Promising prospects that will defeat superbacteria
Work is now underway on a number of priority areas and new tools are being developed that will act on the pathogens or the organism affected by them.
– Antibodies. These are highly precise weapons of the immune system against specific pathogens. Antibodies bind to bacteria and inactivate them or their virulence factors and toxins. Antibody-based drugs have already been developed, and about 10 of them are currently undergoing various stages of clinical trials. Last year, the FDA approved one of these drugs, bezlotoxumab, designed to prevent recurrent infections caused by Clostridium difficile bacteria (occurring in 25-30% of cases). Clostridium difficile causes diarrhea, which can be fatal in debilitated patients. Bezlotoxumab is an antibody whose action is aimed at neutralizing the toxins that are produced by C. difficile and provoke the disease. It is noteworthy that the course of treatment is only one injection of the drug.

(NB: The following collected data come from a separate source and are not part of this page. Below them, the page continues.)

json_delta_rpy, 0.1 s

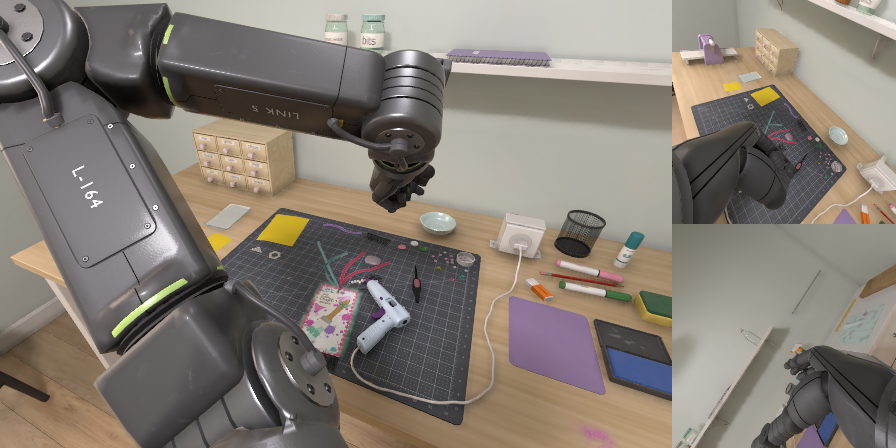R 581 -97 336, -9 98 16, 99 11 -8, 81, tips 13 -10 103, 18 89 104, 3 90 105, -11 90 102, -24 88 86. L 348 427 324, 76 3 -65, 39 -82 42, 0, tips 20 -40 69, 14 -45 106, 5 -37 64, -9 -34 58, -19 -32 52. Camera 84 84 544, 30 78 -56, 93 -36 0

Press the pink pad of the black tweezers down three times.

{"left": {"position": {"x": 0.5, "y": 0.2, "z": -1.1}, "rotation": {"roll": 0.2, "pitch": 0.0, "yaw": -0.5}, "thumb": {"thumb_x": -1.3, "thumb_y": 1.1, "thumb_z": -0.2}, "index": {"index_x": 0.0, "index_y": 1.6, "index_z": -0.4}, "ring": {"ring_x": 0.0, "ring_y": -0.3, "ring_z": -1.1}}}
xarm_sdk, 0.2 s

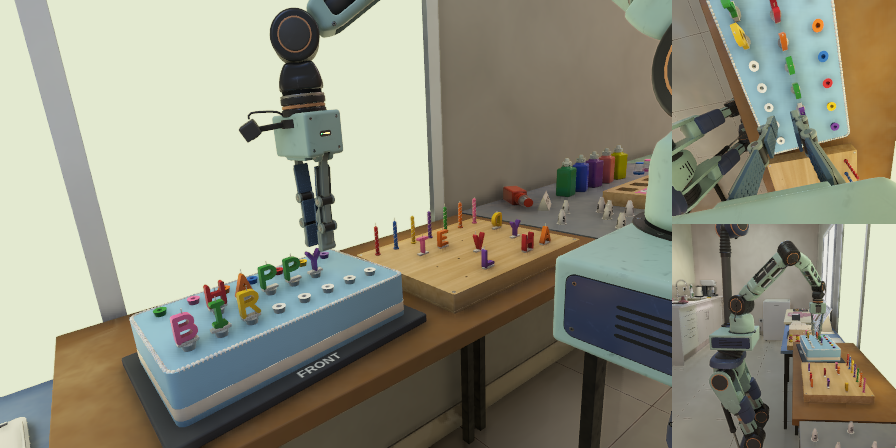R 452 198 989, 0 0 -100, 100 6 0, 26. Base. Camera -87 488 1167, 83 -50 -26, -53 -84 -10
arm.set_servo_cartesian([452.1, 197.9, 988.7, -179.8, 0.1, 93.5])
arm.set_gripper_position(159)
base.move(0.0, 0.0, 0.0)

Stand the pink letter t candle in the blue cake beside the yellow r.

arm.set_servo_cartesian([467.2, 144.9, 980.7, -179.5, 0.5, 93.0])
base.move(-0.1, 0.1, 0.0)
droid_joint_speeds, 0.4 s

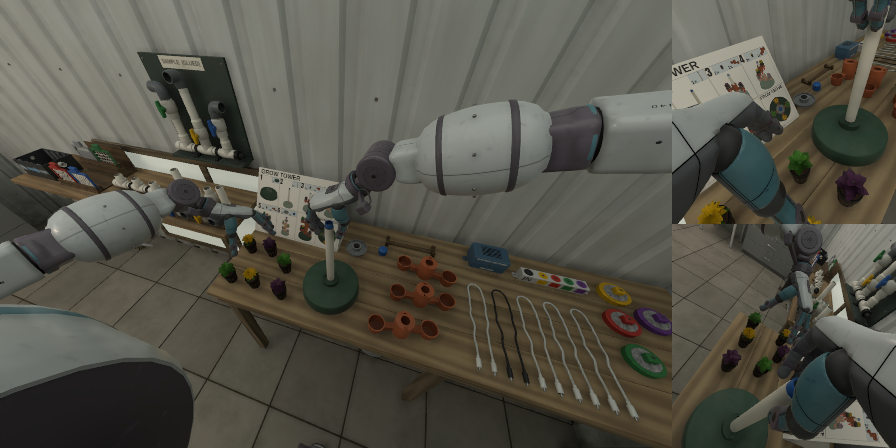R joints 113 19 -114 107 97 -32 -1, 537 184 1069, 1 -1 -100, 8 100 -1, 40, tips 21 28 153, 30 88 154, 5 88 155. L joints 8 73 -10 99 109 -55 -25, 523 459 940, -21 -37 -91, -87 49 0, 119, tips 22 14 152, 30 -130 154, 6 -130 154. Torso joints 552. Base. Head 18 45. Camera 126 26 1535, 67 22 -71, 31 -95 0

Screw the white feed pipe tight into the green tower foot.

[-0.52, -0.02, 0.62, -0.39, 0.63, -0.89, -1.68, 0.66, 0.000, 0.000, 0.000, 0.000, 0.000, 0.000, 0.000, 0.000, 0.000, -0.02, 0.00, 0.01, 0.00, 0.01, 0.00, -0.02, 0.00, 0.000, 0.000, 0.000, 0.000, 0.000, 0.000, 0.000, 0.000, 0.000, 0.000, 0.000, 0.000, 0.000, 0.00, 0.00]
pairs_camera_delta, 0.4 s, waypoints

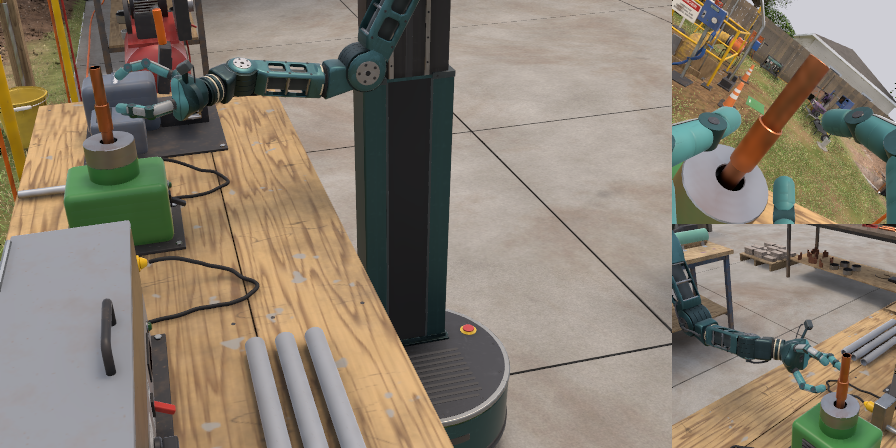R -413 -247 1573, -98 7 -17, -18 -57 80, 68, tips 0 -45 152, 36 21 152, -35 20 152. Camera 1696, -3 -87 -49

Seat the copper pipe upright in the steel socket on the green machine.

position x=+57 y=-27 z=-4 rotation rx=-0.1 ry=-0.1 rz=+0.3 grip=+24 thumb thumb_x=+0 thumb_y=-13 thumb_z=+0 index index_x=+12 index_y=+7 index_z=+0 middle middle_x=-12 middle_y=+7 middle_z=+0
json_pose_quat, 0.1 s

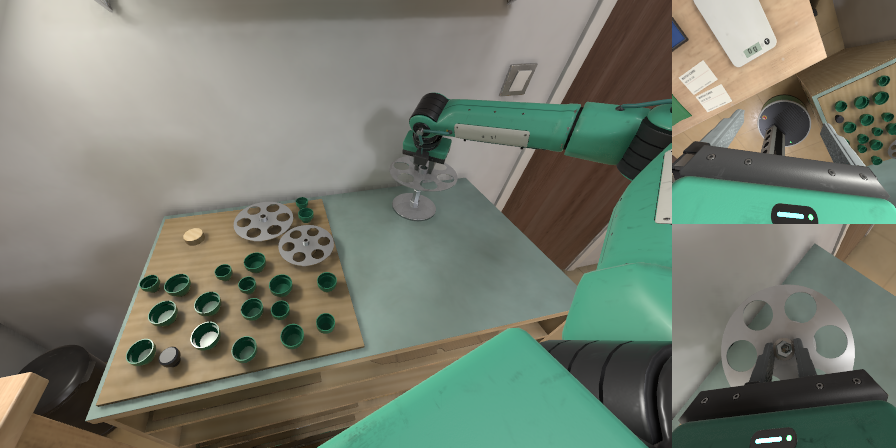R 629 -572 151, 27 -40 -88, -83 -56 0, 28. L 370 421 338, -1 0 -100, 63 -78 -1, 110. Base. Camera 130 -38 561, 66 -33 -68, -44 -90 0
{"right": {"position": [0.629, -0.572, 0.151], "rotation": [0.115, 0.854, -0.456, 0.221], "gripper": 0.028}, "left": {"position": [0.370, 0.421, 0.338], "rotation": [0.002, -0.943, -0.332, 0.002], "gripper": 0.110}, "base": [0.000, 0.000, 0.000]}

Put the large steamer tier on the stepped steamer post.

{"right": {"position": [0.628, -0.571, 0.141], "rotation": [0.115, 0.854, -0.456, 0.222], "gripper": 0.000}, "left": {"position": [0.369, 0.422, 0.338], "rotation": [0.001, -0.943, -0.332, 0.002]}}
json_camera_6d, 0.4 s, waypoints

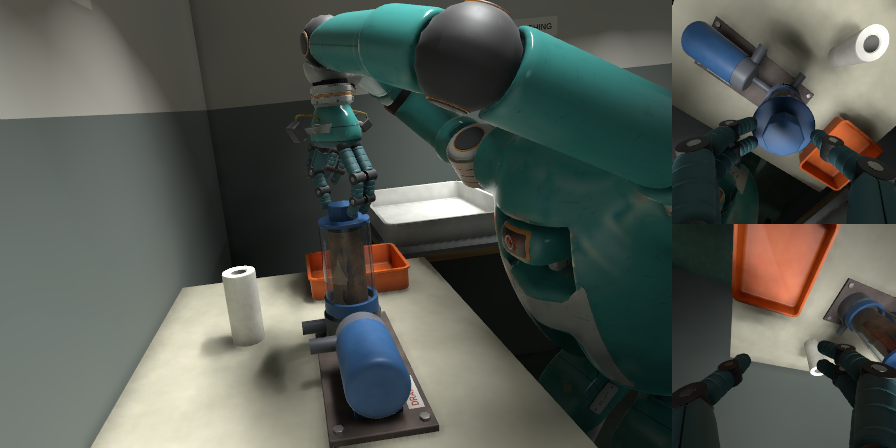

– Probiotics. Live microorganisms (lacto- and bifidobacteria) that, when properly strained and administered in adequate amounts, enhance the health of the human body by influencing local immunity in the gut. Probiotics help to displace pathogens throughout the body and also synthesize bacteriocins, lysozyme and other antimicrobial substances. In a few years, probiotics effective for diarrhea caused by C. difficile should be available.
– Bacteriophages are natural and artificial. These are viruses directed against certain pathogenic bacteria. The selective action of phages is due to the fact that, thanks to their sensors, they bind to the receptors of bacterial cell walls, penetrate bacterial cells and switch them to reproduction of their own kind. With the help of genetic engineering methods phages are improved, giving them new properties. Thus, it is expected that by 2023 bacteriophages capable of fighting P. aeruginosa will be registered.
– Bacteriolysins. These substances, as their name implies, dissolve bacteria. For pharmaceutical production, substances used by bacteriophages to destroy bacterial cell walls are promising. Lysins are particularly active against Gram-negative pathogens. Two lysine preparations are currently undergoing Phase I clinical trials for the treatment of diseases caused by resistant Staphylococcus aureus.
– Enzymes. The functions of both the immune system and pathogens are largely controlled by enzymes. These substances trigger some processes and inhibit others, which can be used in the development of a new class of antibacterial drugs. For example, the enzyme oligoribonuclease inhibits the exchange of chemical signals between individual bacteria. It can be used to stop or prevent the formation of biofilms at the early stages of their formation.
– Immunomodulators. We are not talking about means that increase nonspecific immunity, but about more complex matters. The fact is that the success of antimicrobial therapy depends on a proper immune response. Sometimes it is necessary to enhance it, and for this purpose it is planned to use bacterial lysates, for example, probiotic strains, which are superior to live probiotics in a number of properties. And in the case of septic shock, it may be necessary, on the contrary, to reduce the excessive immune response to reduce tissue damage due to the action of pro-inflammatory cytokines. Such drugs are still under study.
– Vaccines. Work is underway to develop vaccines aimed at new “targets,” such as resistant Staphylococcus aureus, to reduce the need for new antibiotics. Notably, these drugs would be designed to immunize not only children but also adults, including the elderly and debilitated patients. Several such vaccines are already undergoing Phase II and Phase III clinical trials.
– Antimicrobial peptides. There are no such outstanding achievements in this area of research yet, but it is very promising in terms of creating fundamentally new drugs. The essence here is to involve in the fight against infections small protein molecules, which are factors of the innate immunity system of the human body. Antimicrobial peptides have an indirect effect: they protect the skin, GI tract, and respiratory system by increasing the synthesis and activity of various anti-inflammatory agents. In 2013, peptides that prevent the formation of bacterial biofilms were discovered. So far, their development is at the preclinical stage.